Die Bilder der Schlafenden funktionieren in Apichatpong Weerasethakuls Cemetery of Splendor wie ein Nullpunkt. Als Zuschauer ist man sofort in der richtigen Verfassung, um sich auf die Durchdringung unterschiedlicher Realitätsebenen einzulassen. Erinnerung und Geschichte, Mythos und Realität, Traum und Wachzustand gehen so selbstverständlich ineinander über, dass der Satz, das Kino des Thailänders überwinde Grenzen, falsch anmutet. Es gibt eigentlich keine Grenzen mehr.

Schlafen spielt auch im neuen Film von Nicolás Pereda eine zentrale Rolle. Wie Weerasethakul ist der 1982 geborene Mexikaner ein großer Eigenbrötler des Weltkinos, der sich in seinen Arbeiten immer wieder mit Fragen von Klasse und sozialen Hierarchien befasst; abstrakter, introvertierter, als man das aus dem Arthousekino kennt. Minotauro ist ein Film über drei Menschen in einem Appartement, deren Körper von großer Müdigkeit befallen sind. Am Anfang sacken die Figuren noch über der Lektüre von Büchern ein, aus denen sie Passagen vorlesen; dann nimmt die Trägheit weiter zu, eine Frau hängt halb über dem Bett, die Körper bilden komische Knäuel oder schleppen sich mit letzter Kraft durch den Raum.

Um Träume geht es bei Pereda, der sich von Alain Resnais' Letztes Jahr in Marienbad inspirieren ließ, jedoch nicht mehr.

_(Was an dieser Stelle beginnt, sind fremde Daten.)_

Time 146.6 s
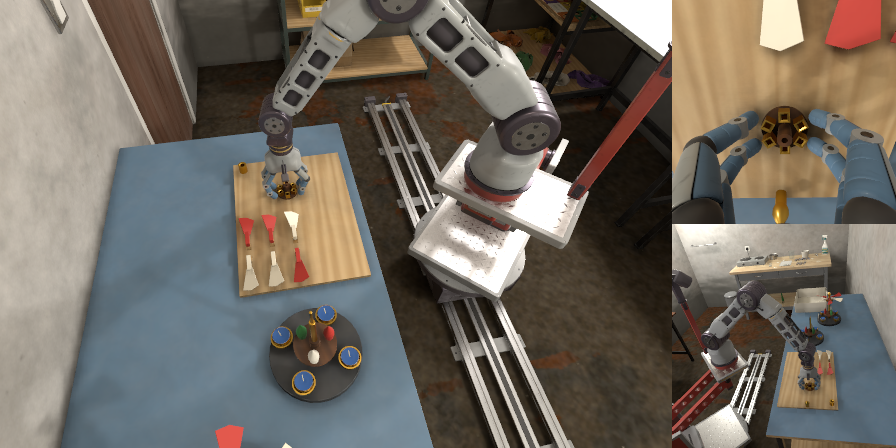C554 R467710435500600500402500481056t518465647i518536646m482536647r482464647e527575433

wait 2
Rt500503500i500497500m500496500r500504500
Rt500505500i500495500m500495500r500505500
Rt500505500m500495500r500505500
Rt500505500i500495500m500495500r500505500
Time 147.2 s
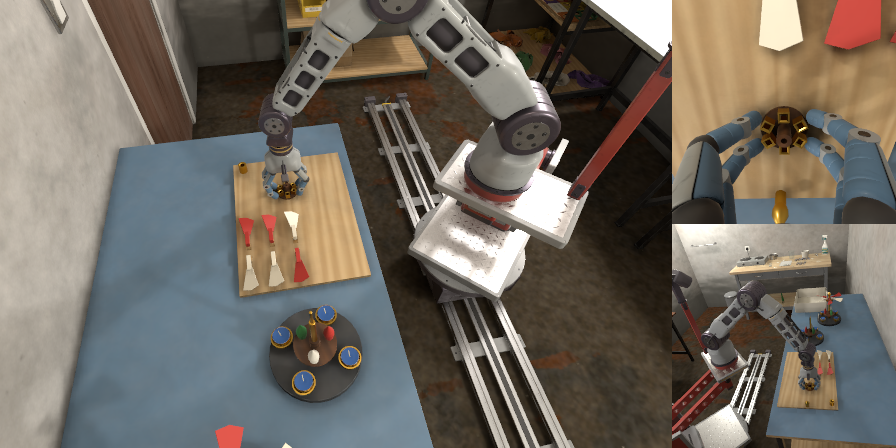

Die Lethargie ist bei ihm – wie auch die Rezeption von Literatur – das Privileg einer höheren Gesellschaftsschicht. Während dem Trio die Nachmittagssonne über die Gesichter wandert, erscheint eine Haushälterin als einzig agile Person im Raum, die rund um die Schlafenden für Ordnung sorgt.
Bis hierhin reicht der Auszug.